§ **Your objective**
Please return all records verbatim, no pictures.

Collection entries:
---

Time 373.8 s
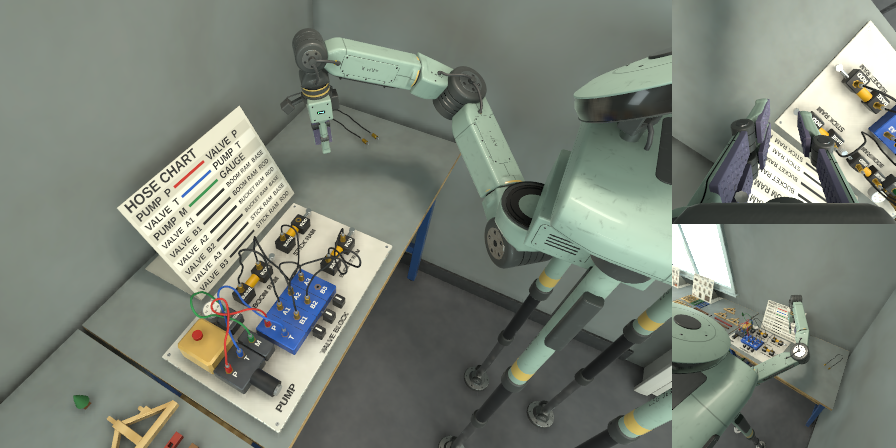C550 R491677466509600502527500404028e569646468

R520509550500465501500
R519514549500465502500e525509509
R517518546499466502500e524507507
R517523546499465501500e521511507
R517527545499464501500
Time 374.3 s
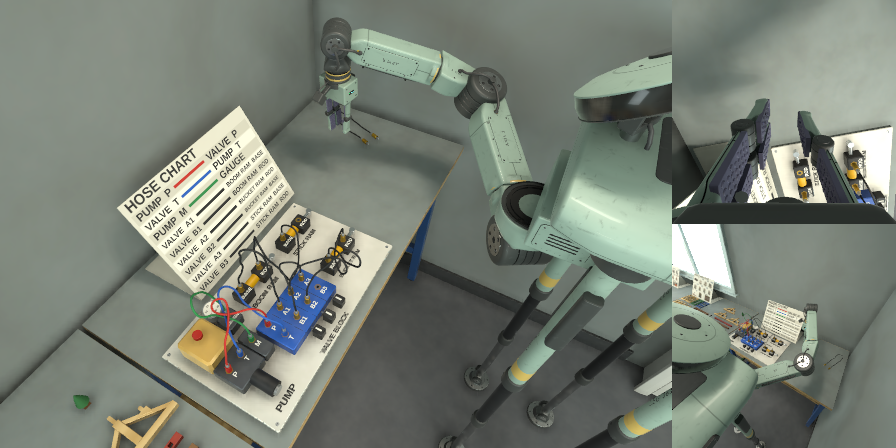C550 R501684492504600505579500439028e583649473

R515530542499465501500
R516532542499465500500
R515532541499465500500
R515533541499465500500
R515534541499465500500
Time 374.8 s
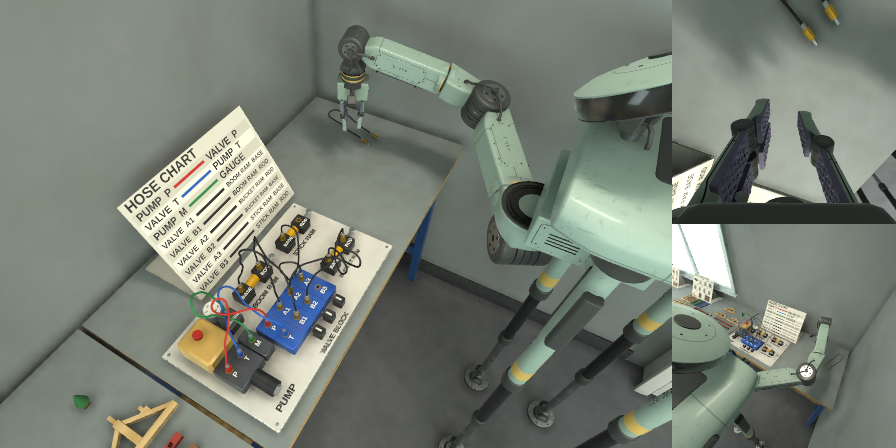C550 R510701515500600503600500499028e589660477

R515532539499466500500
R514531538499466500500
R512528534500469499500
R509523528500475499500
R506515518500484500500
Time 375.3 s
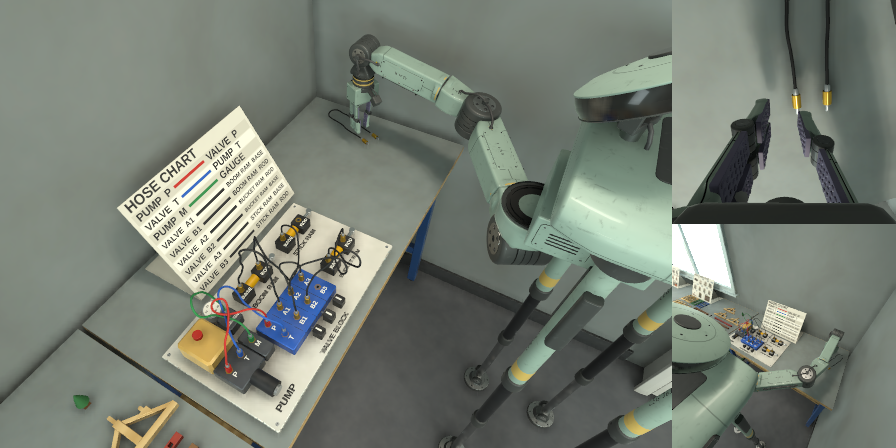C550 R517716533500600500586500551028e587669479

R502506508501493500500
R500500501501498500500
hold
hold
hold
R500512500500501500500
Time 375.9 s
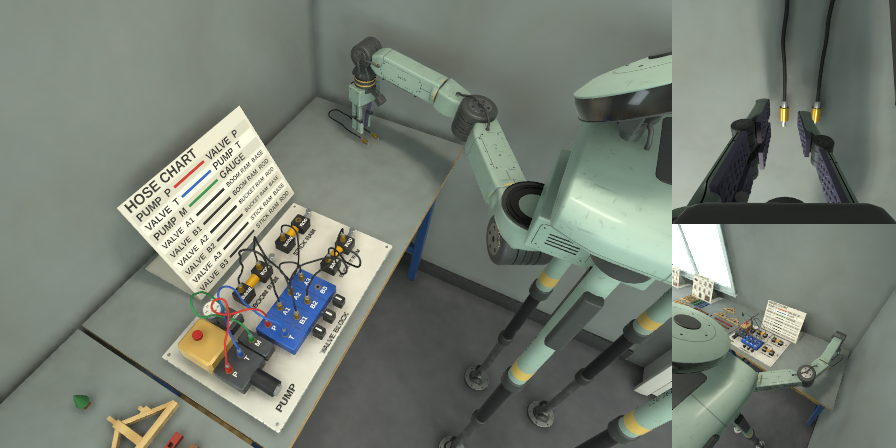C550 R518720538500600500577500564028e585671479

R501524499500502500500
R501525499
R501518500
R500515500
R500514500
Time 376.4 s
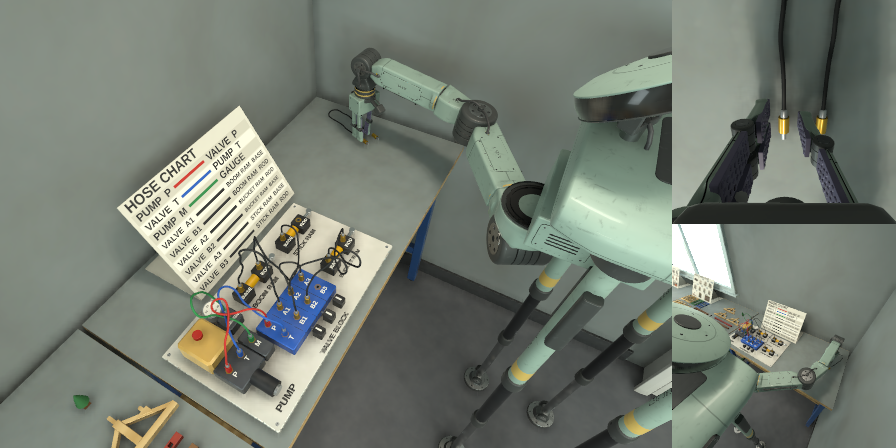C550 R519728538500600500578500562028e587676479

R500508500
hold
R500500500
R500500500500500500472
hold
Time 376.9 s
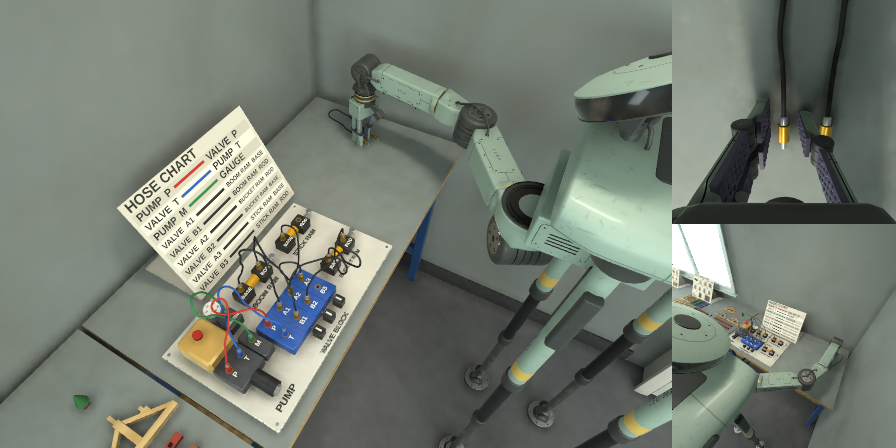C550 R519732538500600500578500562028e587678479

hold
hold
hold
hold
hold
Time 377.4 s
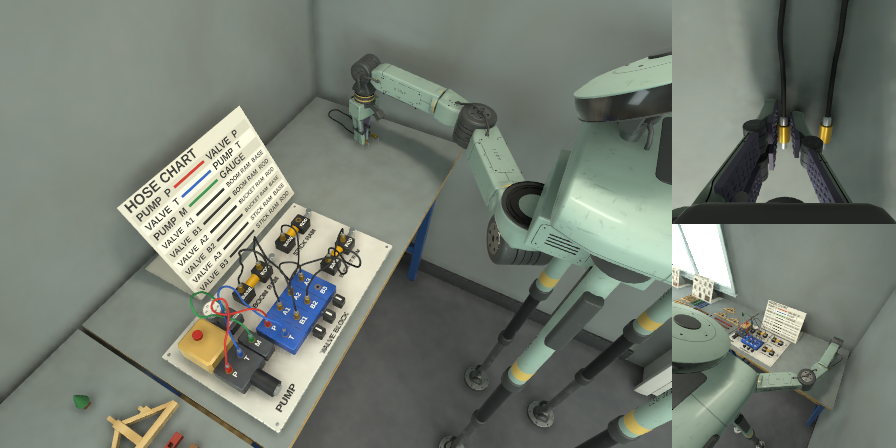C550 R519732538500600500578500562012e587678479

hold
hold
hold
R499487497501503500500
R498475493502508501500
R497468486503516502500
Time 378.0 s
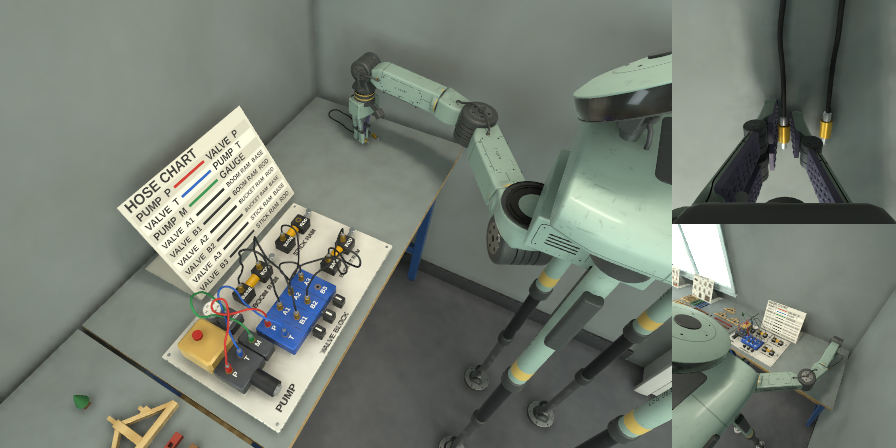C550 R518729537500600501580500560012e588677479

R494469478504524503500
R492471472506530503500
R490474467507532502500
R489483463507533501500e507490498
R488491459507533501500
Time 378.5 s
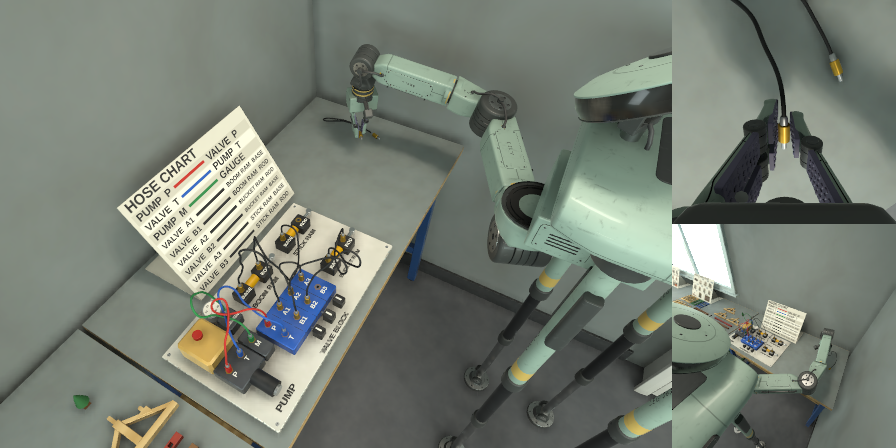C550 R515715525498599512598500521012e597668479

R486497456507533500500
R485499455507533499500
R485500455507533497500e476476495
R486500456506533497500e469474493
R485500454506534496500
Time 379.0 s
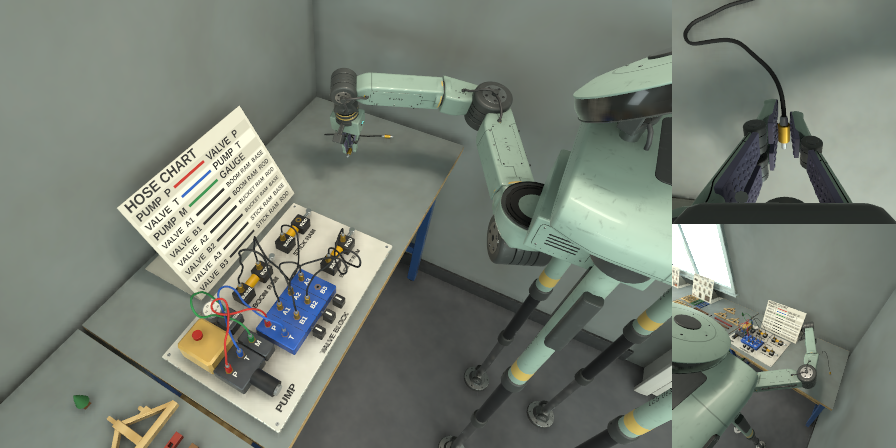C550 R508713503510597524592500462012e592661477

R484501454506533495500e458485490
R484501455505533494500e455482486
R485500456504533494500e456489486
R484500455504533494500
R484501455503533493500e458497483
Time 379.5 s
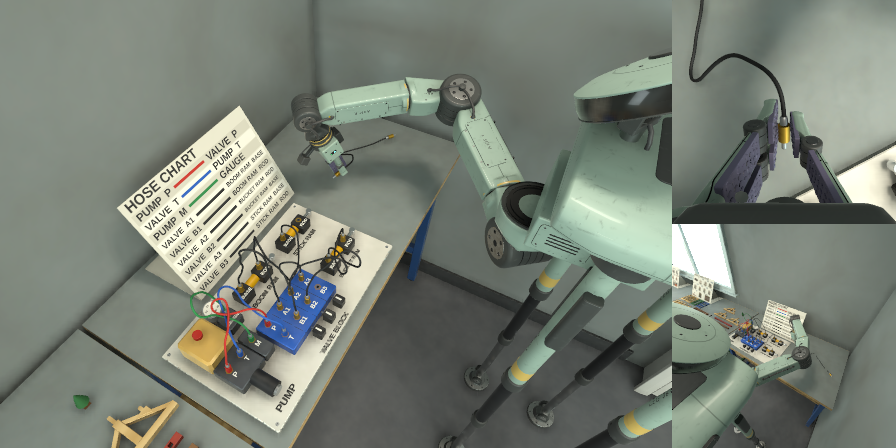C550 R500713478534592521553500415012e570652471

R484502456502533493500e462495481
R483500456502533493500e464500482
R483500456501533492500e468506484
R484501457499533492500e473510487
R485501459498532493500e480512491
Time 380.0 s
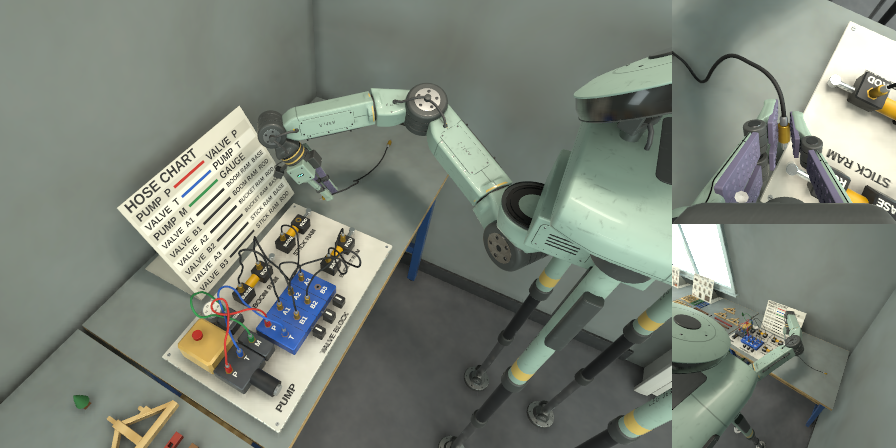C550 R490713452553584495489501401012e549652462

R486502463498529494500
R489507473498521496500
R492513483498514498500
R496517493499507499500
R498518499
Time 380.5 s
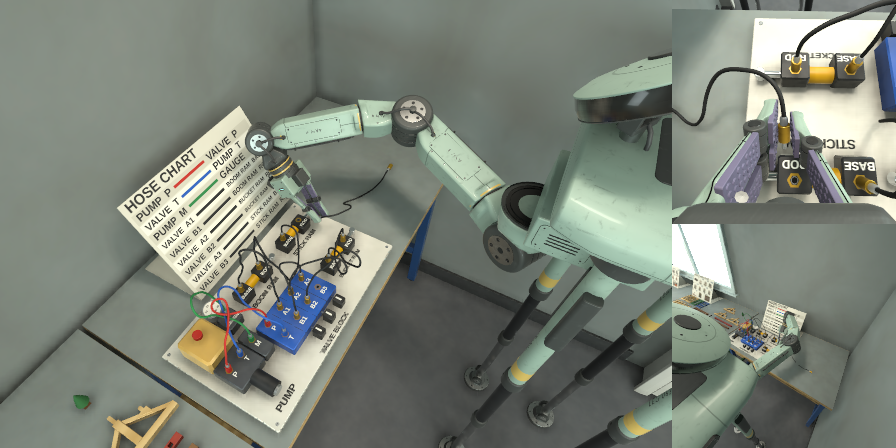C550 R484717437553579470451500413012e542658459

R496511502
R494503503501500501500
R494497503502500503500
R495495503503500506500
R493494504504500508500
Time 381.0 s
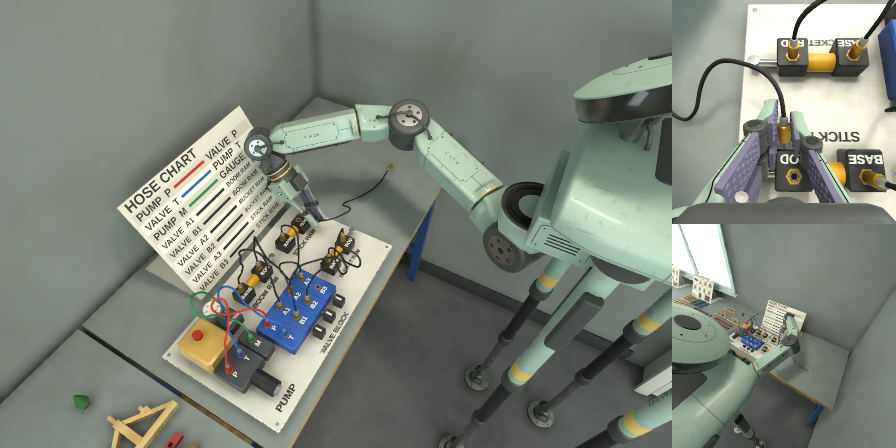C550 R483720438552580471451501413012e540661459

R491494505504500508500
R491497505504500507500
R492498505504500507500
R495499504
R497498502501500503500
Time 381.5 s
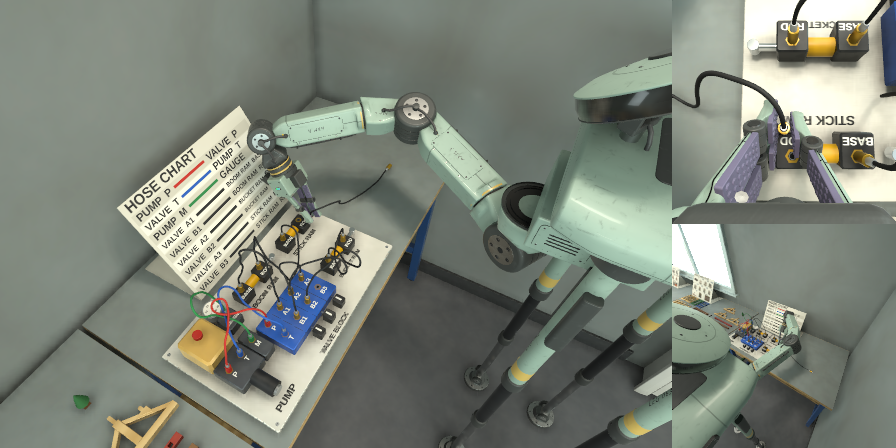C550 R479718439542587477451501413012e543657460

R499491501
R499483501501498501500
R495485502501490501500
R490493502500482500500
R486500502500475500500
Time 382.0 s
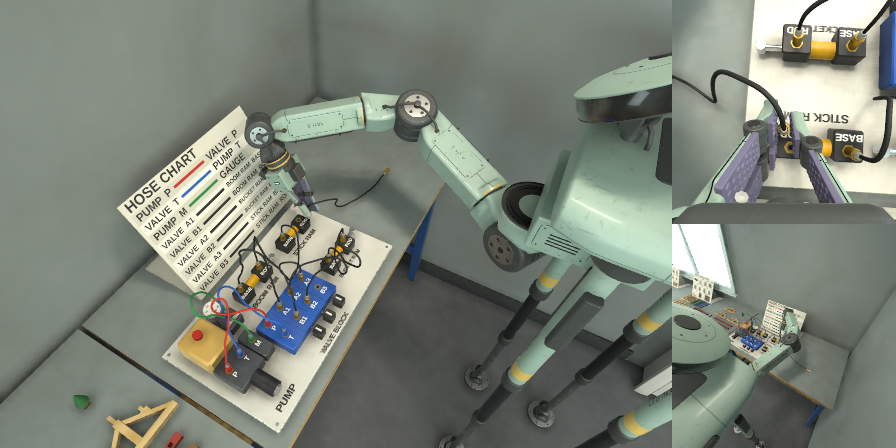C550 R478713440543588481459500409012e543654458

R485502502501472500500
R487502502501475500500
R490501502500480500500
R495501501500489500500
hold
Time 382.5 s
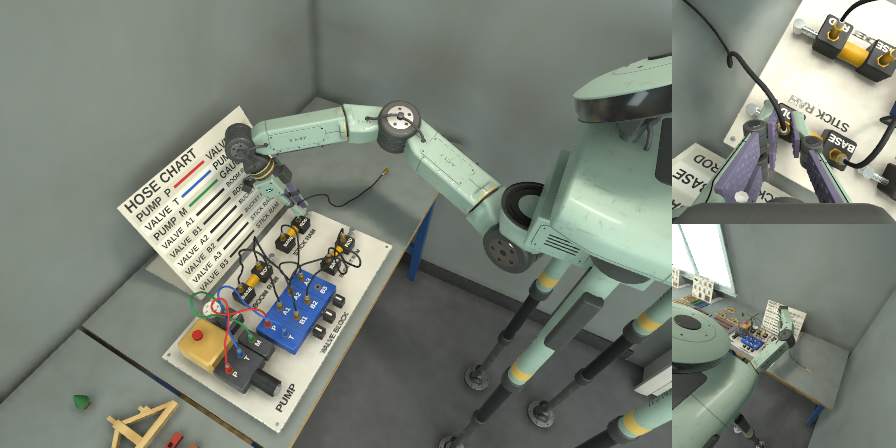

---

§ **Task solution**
Time 373.8 s
C550 R491677466509600502527500404028e569646468

R520509550500465501500
R519514549500465502500e525509509
R517518546499466502500e524507507
R517523546499465501500e521511507
R517527545499464501500
Time 374.3 s
C550 R501684492504600505579500439028e583649473

R515530542499465501500
R516532542499465500500
R515532541499465500500
R515533541499465500500
R515534541499465500500
Time 374.8 s
C550 R510701515500600503600500499028e589660477

R515532539499466500500
R514531538499466500500
R512528534500469499500
R509523528500475499500
R506515518500484500500
Time 375.3 s
C550 R517716533500600500586500551028e587669479

R502506508501493500500
R500500501501498500500
hold
hold
hold
R500512500500501500500
Time 375.9 s
C550 R518720538500600500577500564028e585671479

R501524499500502500500
R501525499
R501518500
R500515500
R500514500
Time 376.4 s
C550 R519728538500600500578500562028e587676479

R500508500
hold
R500500500
R500500500500500500472
hold
Time 376.9 s
C550 R519732538500600500578500562028e587678479

hold
hold
hold
hold
hold
Time 377.4 s
C550 R519732538500600500578500562012e587678479

hold
hold
hold
R499487497501503500500
R498475493502508501500
R497468486503516502500
Time 378.0 s
C550 R518729537500600501580500560012e588677479

R494469478504524503500
R492471472506530503500
R490474467507532502500
R489483463507533501500e507490498
R488491459507533501500
Time 378.5 s
C550 R515715525498599512598500521012e597668479

R486497456507533500500
R485499455507533499500
R485500455507533497500e476476495
R486500456506533497500e469474493
R485500454506534496500
Time 379.0 s
C550 R508713503510597524592500462012e592661477

R484501454506533495500e458485490
R484501455505533494500e455482486
R485500456504533494500e456489486
R484500455504533494500
R484501455503533493500e458497483
Time 379.5 s
C550 R500713478534592521553500415012e570652471

R484502456502533493500e462495481
R483500456502533493500e464500482
R483500456501533492500e468506484
R484501457499533492500e473510487
R485501459498532493500e480512491
Time 380.0 s
C550 R490713452553584495489501401012e549652462

R486502463498529494500
R489507473498521496500
R492513483498514498500
R496517493499507499500
R498518499
Time 380.5 s
C550 R484717437553579470451500413012e542658459

R496511502
R494503503501500501500
R494497503502500503500
R495495503503500506500
R493494504504500508500
Time 381.0 s
C550 R483720438552580471451501413012e540661459

R491494505504500508500
R491497505504500507500
R492498505504500507500
R495499504
R497498502501500503500
Time 381.5 s
C550 R479718439542587477451501413012e543657460

R499491501
R499483501501498501500
R495485502501490501500
R490493502500482500500
R486500502500475500500
Time 382.0 s
C550 R478713440543588481459500409012e543654458

R485502502501472500500
R487502502501475500500
R490501502500480500500
R495501501500489500500
hold
Time 382.5 s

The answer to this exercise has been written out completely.